I want to find the marginal mass function of $\ x $ given
$$\ f_{x,y} (x,y) = \begin{cases} \frac{1}{x} & 0< y<x < 1 \\ \\0 & else \end{cases} $$
if I draw the area of the function
I was thinking I could just integrate $\ y $ to find the pmf of $\ x $. so $\ \int_0^x \frac{1}{x} \ \ dy = 1 $ but it seems wrong to me.

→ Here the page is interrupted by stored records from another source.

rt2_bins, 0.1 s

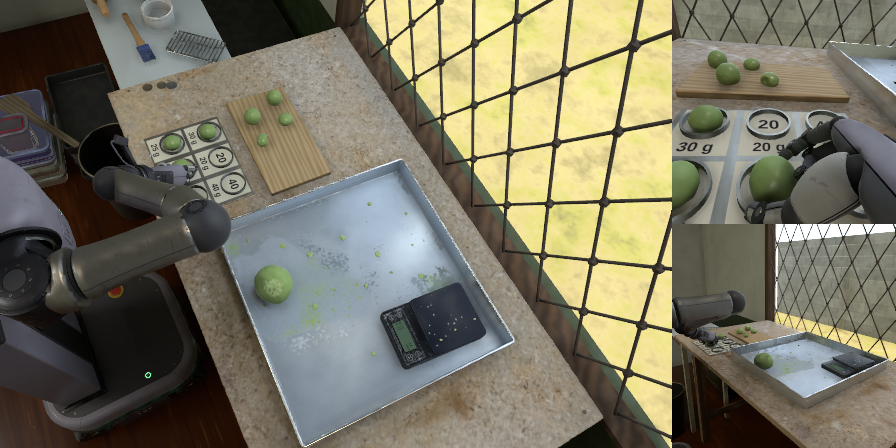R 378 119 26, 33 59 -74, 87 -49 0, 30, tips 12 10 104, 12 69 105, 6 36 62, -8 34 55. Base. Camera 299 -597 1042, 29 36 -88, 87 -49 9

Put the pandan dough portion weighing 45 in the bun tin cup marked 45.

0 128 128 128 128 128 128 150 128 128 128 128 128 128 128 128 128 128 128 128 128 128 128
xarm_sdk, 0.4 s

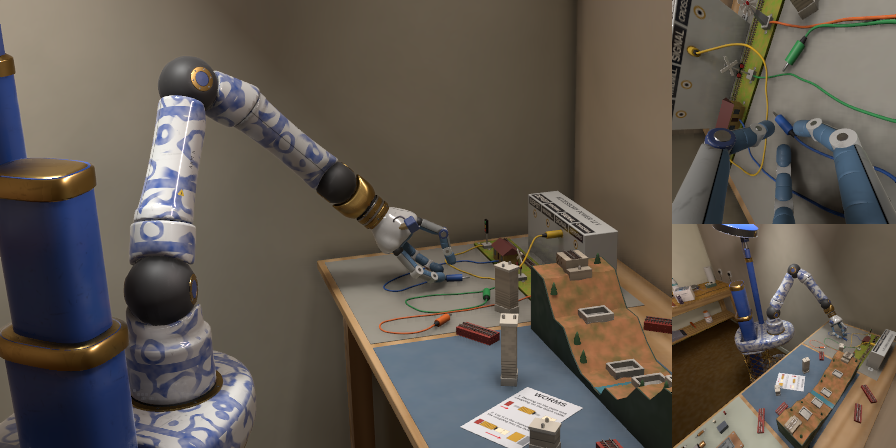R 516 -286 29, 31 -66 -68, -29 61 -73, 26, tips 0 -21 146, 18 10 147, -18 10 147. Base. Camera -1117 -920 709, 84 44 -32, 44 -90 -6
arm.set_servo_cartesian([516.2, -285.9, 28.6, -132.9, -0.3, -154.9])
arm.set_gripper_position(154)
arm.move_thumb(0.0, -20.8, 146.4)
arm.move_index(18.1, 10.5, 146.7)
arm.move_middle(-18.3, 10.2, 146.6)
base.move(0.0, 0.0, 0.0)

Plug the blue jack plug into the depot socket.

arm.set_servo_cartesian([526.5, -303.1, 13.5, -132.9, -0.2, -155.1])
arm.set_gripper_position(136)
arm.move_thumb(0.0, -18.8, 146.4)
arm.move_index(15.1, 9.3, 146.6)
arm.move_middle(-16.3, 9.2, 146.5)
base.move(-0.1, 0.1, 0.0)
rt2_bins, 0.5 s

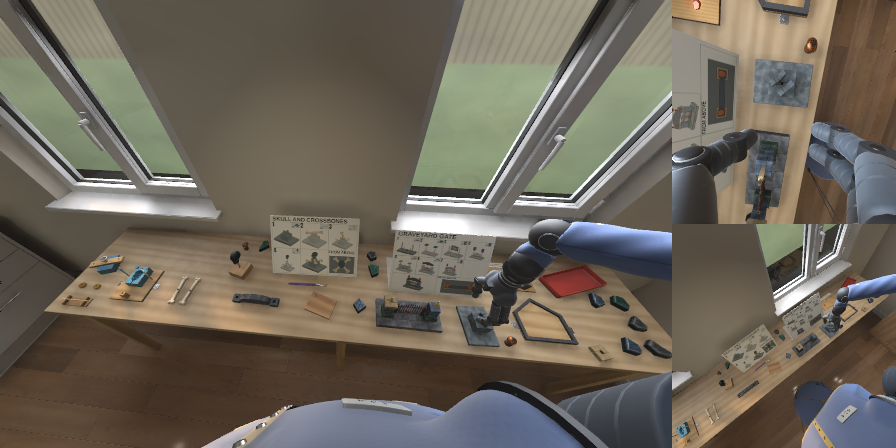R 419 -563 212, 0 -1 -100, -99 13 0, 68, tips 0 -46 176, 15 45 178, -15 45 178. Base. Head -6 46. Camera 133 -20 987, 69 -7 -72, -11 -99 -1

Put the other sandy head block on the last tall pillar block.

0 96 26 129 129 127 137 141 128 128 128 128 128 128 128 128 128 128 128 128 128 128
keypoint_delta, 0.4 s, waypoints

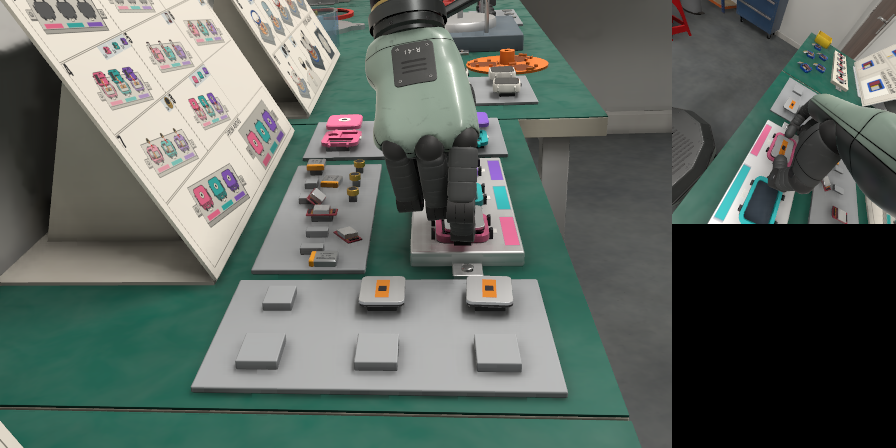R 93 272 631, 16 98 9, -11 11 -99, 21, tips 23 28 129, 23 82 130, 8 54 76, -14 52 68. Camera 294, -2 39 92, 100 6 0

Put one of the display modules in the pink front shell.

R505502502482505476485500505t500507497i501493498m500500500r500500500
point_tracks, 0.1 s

The value of $\ f_{x,y} $ is very high when both $\ x,y $ close to $\ 0 $ (approaching $\ \infty $ ) so when I cancel y over $\ x$, the $\ f_x $ function should have very high values when $\ x $ also closer to infinity and approach to $\ 1 $ as $\ x $ approach $\ 1 $
Note that you know the joint density function $$f_{x,y}(x,y)=\frac{1}{x}\mathbf{1}_{\{0<y<x<1\}}=\left\{\begin{aligned}\frac{1}{x}, \quad 0<y<x<1\\ 0, \quad \text{otherwise} \end{aligned} \right.$$ Now, we need to calcule the marginal function of $x$,by definition we have $$\color{blue}{f_{X}(x)=\int_{-\infty}^{\infty}f_{X,Y}(x,y)dy}$$ since that $S_{X,Y}=\{(x,y): 0<y<x<1\}$, where $S_{X,Y}$ denote the support of $(X,Y)$. So, we have $$f_{X}(x)=\int_{-\infty}^{\infty}f_{X,Y}(x,y)dy=\int_{0}^{x}\frac{1}{x}dy=\left.\frac{1}{x}y\right|_{0}^{x}=\frac{x}{x}=1$$ So, we can conclude that $$\boxed{f_{X}(x)=\int_{-\infty}^{\infty}f_{X,Y}(x,y)dy=1\cdot \mathbf{1}_{\{0<x<1\}}}$$